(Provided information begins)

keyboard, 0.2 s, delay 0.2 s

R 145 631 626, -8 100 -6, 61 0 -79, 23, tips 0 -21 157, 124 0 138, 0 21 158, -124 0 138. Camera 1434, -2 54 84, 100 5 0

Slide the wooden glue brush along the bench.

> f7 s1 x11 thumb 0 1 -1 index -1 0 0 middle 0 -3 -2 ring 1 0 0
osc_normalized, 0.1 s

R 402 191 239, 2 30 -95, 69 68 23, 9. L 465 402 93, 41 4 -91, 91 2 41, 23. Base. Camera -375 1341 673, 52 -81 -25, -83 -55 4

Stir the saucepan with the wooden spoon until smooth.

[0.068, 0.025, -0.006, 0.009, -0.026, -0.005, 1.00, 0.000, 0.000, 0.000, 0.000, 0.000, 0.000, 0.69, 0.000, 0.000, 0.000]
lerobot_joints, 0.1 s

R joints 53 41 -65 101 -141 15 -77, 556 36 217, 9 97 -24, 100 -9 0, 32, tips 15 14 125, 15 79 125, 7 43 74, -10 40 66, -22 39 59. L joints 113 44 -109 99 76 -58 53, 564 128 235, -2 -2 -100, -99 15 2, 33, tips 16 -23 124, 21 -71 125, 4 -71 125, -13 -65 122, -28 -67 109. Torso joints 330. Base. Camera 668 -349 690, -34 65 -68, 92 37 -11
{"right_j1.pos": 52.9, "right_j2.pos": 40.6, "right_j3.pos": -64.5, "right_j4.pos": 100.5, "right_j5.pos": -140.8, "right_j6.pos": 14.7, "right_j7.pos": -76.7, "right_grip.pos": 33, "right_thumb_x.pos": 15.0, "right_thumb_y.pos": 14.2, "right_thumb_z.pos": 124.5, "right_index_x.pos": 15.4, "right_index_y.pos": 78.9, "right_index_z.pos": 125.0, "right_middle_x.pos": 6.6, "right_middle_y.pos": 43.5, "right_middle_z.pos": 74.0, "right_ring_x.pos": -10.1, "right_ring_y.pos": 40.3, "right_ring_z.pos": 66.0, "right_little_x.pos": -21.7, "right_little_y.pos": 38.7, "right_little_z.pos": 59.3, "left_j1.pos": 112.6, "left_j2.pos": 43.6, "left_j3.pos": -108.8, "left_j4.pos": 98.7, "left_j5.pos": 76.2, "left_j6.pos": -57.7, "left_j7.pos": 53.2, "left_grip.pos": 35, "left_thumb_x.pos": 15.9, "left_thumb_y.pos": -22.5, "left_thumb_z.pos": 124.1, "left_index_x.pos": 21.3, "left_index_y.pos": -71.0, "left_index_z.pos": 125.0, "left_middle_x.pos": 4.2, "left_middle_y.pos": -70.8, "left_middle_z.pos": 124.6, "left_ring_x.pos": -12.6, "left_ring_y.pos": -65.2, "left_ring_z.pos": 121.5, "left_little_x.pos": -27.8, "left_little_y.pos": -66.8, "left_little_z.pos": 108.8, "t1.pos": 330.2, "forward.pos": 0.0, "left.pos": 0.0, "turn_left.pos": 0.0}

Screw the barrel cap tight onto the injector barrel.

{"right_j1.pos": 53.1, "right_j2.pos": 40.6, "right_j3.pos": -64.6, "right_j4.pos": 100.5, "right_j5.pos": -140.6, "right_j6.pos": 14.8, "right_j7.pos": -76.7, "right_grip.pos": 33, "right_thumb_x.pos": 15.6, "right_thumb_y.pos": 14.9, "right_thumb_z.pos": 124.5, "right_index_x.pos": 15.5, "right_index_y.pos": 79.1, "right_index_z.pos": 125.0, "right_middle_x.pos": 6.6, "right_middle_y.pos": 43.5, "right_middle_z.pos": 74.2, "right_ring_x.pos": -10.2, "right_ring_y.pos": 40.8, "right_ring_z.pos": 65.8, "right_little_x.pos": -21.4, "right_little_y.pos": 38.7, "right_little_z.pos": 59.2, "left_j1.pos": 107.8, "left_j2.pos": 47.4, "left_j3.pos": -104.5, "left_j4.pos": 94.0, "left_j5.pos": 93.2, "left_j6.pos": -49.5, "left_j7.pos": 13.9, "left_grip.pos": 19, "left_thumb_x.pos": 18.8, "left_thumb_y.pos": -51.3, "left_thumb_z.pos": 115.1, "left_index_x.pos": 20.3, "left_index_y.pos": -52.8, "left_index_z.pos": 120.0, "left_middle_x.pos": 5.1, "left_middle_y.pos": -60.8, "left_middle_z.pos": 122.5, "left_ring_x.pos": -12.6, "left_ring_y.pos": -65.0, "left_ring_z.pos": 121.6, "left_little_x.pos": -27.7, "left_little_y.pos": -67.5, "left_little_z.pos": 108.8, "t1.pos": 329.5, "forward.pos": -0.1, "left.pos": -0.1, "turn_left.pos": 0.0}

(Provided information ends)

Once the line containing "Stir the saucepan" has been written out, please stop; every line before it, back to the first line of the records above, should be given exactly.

keyboard, 0.2 s, delay 0.2 s

R 145 631 626, -8 100 -6, 61 0 -79, 23, tips 0 -21 157, 124 0 138, 0 21 158, -124 0 138. Camera 1434, -2 54 84, 100 5 0

Slide the wooden glue brush along the bench.

> f7 s1 x11 thumb 0 1 -1 index -1 0 0 middle 0 -3 -2 ring 1 0 0
osc_normalized, 0.1 s

R 402 191 239, 2 30 -95, 69 68 23, 9. L 465 402 93, 41 4 -91, 91 2 41, 23. Base. Camera -375 1341 673, 52 -81 -25, -83 -55 4

Stir the saucepan with the wooden spoon until smooth.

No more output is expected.